Study highlights superior strategy and organisation

US low-cost carriers (LCC) demonstrate better safety performance than their mainline or regional airline counterparts, says a study by San Jose State University, California. The results are not an aberration, the study notes, but a result of superior “strategic choices and organisational cultures”.


Safety comparison US carriers by categories W445
© Flight International

US LCCs score better than either of the other carrier categories in four measurable performance areas, according to San Jose’s director of aviation Prof Triant Flores and his co-author Felipe Reyes, manager technical audits at Air Canada Technical Services. The four areas are accident rates, incident rates, on-time performance and schedule compliance.

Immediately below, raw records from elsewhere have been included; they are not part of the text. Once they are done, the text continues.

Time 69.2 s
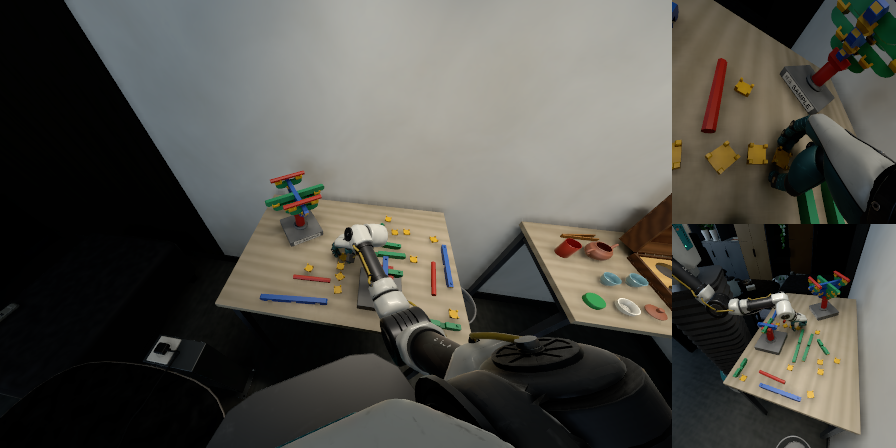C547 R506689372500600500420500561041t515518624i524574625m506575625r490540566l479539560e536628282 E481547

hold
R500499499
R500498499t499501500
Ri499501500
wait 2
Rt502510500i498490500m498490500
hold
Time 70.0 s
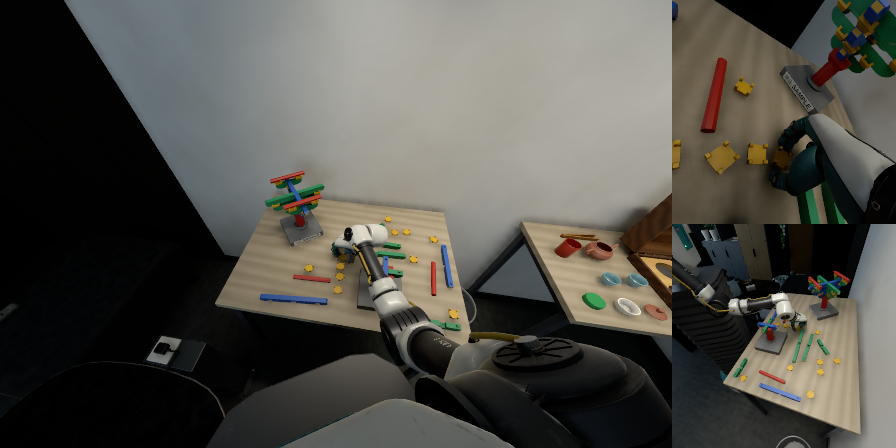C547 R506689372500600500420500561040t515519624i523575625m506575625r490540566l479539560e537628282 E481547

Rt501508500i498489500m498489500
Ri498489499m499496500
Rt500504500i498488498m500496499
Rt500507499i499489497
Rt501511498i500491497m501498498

The period under study is 1 January 2000-31 December 2004, but it excludes the 9/11 events, Flores told last week’s Flight Safety Foun­dation/European Regions Air­line Association European Aviation Safety Seminar in Athens, Greece.

Airlines studied were the top five US mainline scheduled carriers by number of departures, the top four LCCs and the top four regionals.

The mainline carriers have an accident rate (as defined by the US Federal Aviation Administration) of 4.98 per million departures, the LCCs 2.38 and the regionals 3.91 (see chart). Because one of the LCCs has had no accidents, the study includes incident rates and these, respectively, are 31.29, 13.91 and 22.88 per million departures.

Only the top two LCCs designated as such by the FAA are considered by Flores to comply with what is now accepted as the classic no-frills LCC model, but if those alone were compared, the performance disparity in their favour would have been even more dramatic, Flores says.

He concludes that strategic choices and organisational cultures were key to performance, citing the LCCs’ choice of single-type fleets of third-generation jets, and “simpler organisational structures”.